Perché au sommet du mât de 25 mètres de haut, Grégoire Potot, le boat-captain du multicoque Le rire médecin-Lamotte, donne ses instructions pour installer les nouvelles voiles. En contrebas, Luke Berry, le skipper, se démène pour attacher l’une d’elles. “On remplace les voiles de convoyage pour installer celles de course. Elles sont plus neuves, plus performantes, plus légères mais plus fragiles. Il faut donc les préserver au maximum” nous explique Grégoire Potot.
Le top départ de la Route des Terres-Neuvas ne sera donné que vendredi, mais la course a déjà commencé pour les différents équipages qui s’activent à mettre leur vaisseau en configuration course, après une première traversée de l'Altantique en convoyage. Les Ocean Fifty peuvent dépasser les 35 nœuds, soit plus de 60 km/h. Les navires doivent donc être les plus légers possible pour avoir le meilleur rendement, rien n’est laissé au hasard. “On a tout vidé pour ne garder que l’essentiel. On n’aura que nos vêtements sur nous, plus un change. J’ai même épongé ce matin les quelques centilitres d’eau dans les flotteurs" nous confie Luke Berry.
À quelques dizaines de mètres est amarré le Réalités sailing team, un Ocean Fifty nouvelle génération dont les courbes futuristes font penser à celles d’un avion de chasse. Ici aussi les voiles ont été changées par un équipement optimisé, plus fin et beaucoup plus aérodynamique. “Chaque détail compte” affirme Axel Nicoleau, le boat-captain en charge des opérations. Son navire est l’un des plus légers de la flottille avec 3,250 tonnes sur la balance, contre un poids réglementaire limite fixé à 3,200 tonnes.

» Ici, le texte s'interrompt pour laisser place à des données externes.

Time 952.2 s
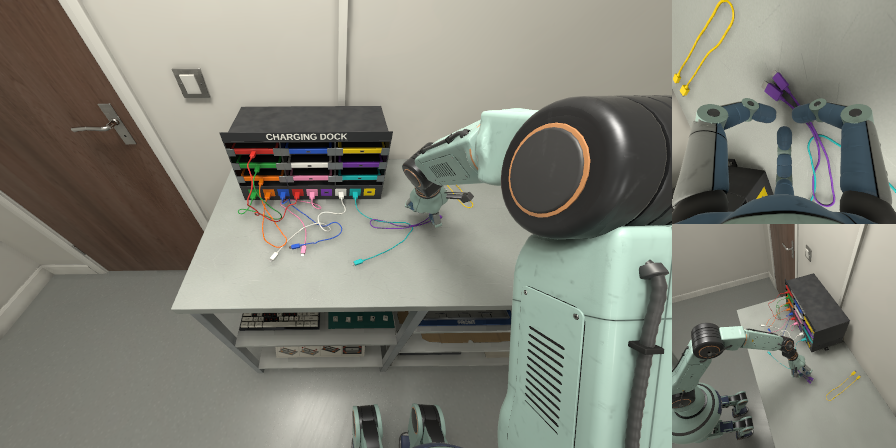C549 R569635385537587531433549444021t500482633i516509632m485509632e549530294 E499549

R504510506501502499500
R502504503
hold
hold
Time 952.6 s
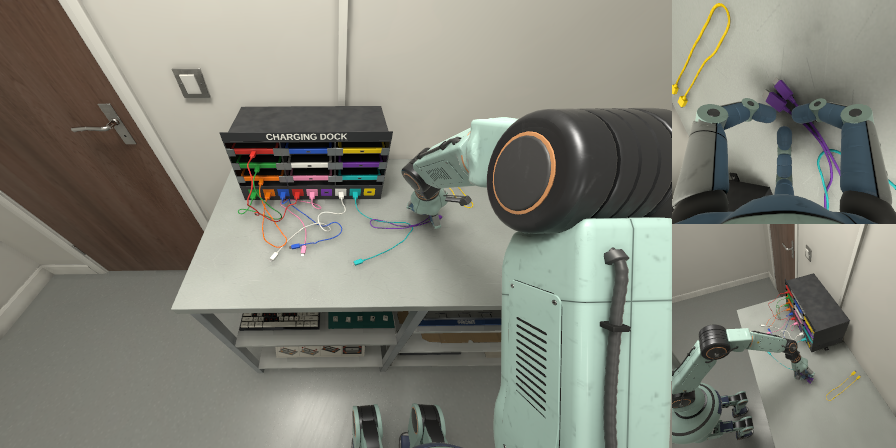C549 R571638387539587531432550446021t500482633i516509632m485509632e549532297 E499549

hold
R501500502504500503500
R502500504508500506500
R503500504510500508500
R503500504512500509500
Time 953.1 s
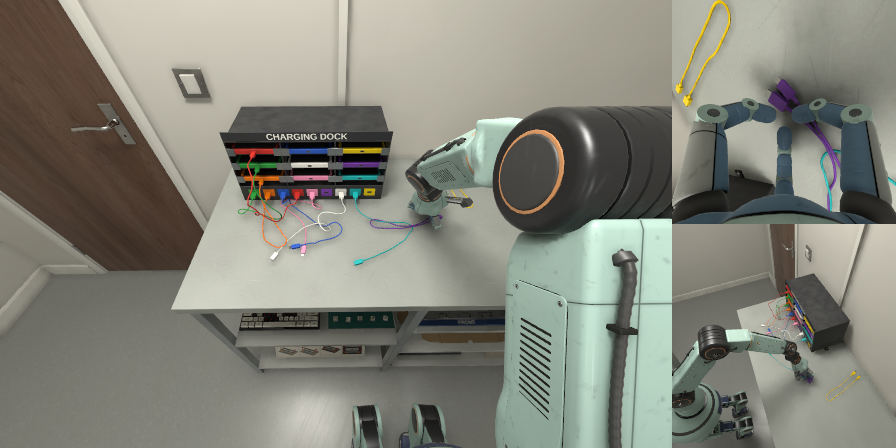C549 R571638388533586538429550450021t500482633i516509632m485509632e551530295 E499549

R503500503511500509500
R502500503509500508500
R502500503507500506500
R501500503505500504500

Cardio, sophrologie, marathons et sommeil
Si les navires sont soignés jusqu’au bout du mât, les trinômes, qui feront la course à bord des Ocean Fifty, ont dû suivre une préparation physique et mentale rigoureuse tout au long de l’année. Pour Antoine Joubert, le co-skipper du Rire médecin-Lamotte, l’endurance et la tonicité musculaire sont primordiales. Par exemple, il faut mouliner à la force des bras plusieurs fois par jour pour hisser les voiles. Pour rester en forme, “je fais des sports nautiques, du cardio, pas mal de marathons. Cette traversée ne sera pas une épreuve de force très dure, il faudra plutôt être très endurant”.
En plus du physique, Luke Berry, son skipper, associe une préparation mentale avec un préparateur qui l’aide dans la gestion du stress et des cas d’avarie. Pour Fabrice Cahierc, le skipper du Réalités sailing team, les quelques jours avant le début de la course représentent un moment de grande concentration.
Je rentre dans la course, j’étudie la météo, je fais des exercices de respiration et il faut absolument respecter ses phases de sommeil.
Fabrice Cahierc, skipper du Réalités sailing team
Les navigateurs dormiront peu, environ 4 à 5 heures fractionnées par jour. Ils ont donc tout intérêt à emmagasiner des heures de sommeil.
"Ils brûlent beaucoup de calories donc c’est important qu’ils mangent"
Pour performer, il faut aussi compter sur les rations alimentaires quotidiennes. En course, Fabrice Cahierc peut perdre entre 3 à 4 kilogrammes. Pour assurer l’avitaillement de son Ocean Fifty, il peut se reposer sur Julia Raymond qui s’est chargée de faire venir les vivres depuis l’hexagone. Retranchée au fond de l’école de voile, la team manager prépare près de 70 repas à base de plats appertisés à réchauffer au bain-marie. Au menu : ratatouille, parmentier de canard, dahl de lentilles, brandade de cabillaud ou encore Lotte au kar gosse, la préférence de ses hommes.
“On a de la chance d’avoir une équipe pas trop difficile, ils aiment tout. Ils brûlent beaucoup de calories donc c’est important qu’ils mangent et qu’ils aiment ça” nous explique Julia Raymond. Au total, une cinquantaine de kilogrammes de nourriture et une centaine de litres d’eau doivent être embarquées en plus du matériel. Il faut donc gérer nombre de calories et nombre de kilogrammes pour ne pas trop lester le multicoque. Chaque détail compte pour performer, jusque dans l’assiette.